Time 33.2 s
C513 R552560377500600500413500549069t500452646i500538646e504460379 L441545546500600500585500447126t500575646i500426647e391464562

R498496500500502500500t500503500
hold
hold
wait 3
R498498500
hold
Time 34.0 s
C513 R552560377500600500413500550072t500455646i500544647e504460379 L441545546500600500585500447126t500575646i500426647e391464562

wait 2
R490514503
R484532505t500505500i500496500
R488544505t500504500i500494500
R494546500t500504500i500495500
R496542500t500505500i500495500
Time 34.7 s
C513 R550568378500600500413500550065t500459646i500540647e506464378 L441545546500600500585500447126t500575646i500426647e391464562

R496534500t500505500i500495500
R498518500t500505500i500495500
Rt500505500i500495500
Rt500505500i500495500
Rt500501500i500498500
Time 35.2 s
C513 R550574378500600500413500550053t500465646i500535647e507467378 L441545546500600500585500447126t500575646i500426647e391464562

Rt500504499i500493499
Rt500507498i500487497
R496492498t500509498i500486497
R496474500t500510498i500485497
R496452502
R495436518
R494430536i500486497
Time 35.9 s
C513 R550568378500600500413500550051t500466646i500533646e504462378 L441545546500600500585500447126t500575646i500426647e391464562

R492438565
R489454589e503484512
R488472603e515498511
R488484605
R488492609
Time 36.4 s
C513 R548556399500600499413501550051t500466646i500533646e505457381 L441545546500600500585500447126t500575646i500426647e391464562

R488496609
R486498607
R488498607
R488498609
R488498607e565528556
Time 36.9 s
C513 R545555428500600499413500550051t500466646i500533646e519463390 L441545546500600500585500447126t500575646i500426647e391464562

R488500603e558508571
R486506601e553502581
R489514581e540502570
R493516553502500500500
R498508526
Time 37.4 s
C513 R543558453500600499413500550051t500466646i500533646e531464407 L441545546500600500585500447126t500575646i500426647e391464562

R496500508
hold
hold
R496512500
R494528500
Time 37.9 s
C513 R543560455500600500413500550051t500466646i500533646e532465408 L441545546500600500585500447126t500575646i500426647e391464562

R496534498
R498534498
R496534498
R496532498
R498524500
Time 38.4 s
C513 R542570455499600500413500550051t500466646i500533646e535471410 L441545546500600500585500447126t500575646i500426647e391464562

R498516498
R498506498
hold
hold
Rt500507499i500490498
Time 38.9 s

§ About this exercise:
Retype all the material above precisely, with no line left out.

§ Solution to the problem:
Time 33.2 s
C513 R552560377500600500413500549069t500452646i500538646e504460379 L441545546500600500585500447126t500575646i500426647e391464562

R498496500500502500500t500503500
hold
hold
wait 3
R498498500
hold
Time 34.0 s
C513 R552560377500600500413500550072t500455646i500544647e504460379 L441545546500600500585500447126t500575646i500426647e391464562

wait 2
R490514503
R484532505t500505500i500496500
R488544505t500504500i500494500
R494546500t500504500i500495500
R496542500t500505500i500495500
Time 34.7 s
C513 R550568378500600500413500550065t500459646i500540647e506464378 L441545546500600500585500447126t500575646i500426647e391464562

R496534500t500505500i500495500
R498518500t500505500i500495500
Rt500505500i500495500
Rt500505500i500495500
Rt500501500i500498500
Time 35.2 s
C513 R550574378500600500413500550053t500465646i500535647e507467378 L441545546500600500585500447126t500575646i500426647e391464562

Rt500504499i500493499
Rt500507498i500487497
R496492498t500509498i500486497
R496474500t500510498i500485497
R496452502
R495436518
R494430536i500486497
Time 35.9 s
C513 R550568378500600500413500550051t500466646i500533646e504462378 L441545546500600500585500447126t500575646i500426647e391464562

R492438565
R489454589e503484512
R488472603e515498511
R488484605
R488492609
Time 36.4 s
C513 R548556399500600499413501550051t500466646i500533646e505457381 L441545546500600500585500447126t500575646i500426647e391464562

R488496609
R486498607
R488498607
R488498609
R488498607e565528556
Time 36.9 s
C513 R545555428500600499413500550051t500466646i500533646e519463390 L441545546500600500585500447126t500575646i500426647e391464562

R488500603e558508571
R486506601e553502581
R489514581e540502570
R493516553502500500500
R498508526
Time 37.4 s
C513 R543558453500600499413500550051t500466646i500533646e531464407 L441545546500600500585500447126t500575646i500426647e391464562

R496500508
hold
hold
R496512500
R494528500
Time 37.9 s
C513 R543560455500600500413500550051t500466646i500533646e532465408 L441545546500600500585500447126t500575646i500426647e391464562

R496534498
R498534498
R496534498
R496532498
R498524500
Time 38.4 s
C513 R542570455499600500413500550051t500466646i500533646e535471410 L441545546500600500585500447126t500575646i500426647e391464562

R498516498
R498506498
hold
hold
Rt500507499i500490498
Time 38.9 s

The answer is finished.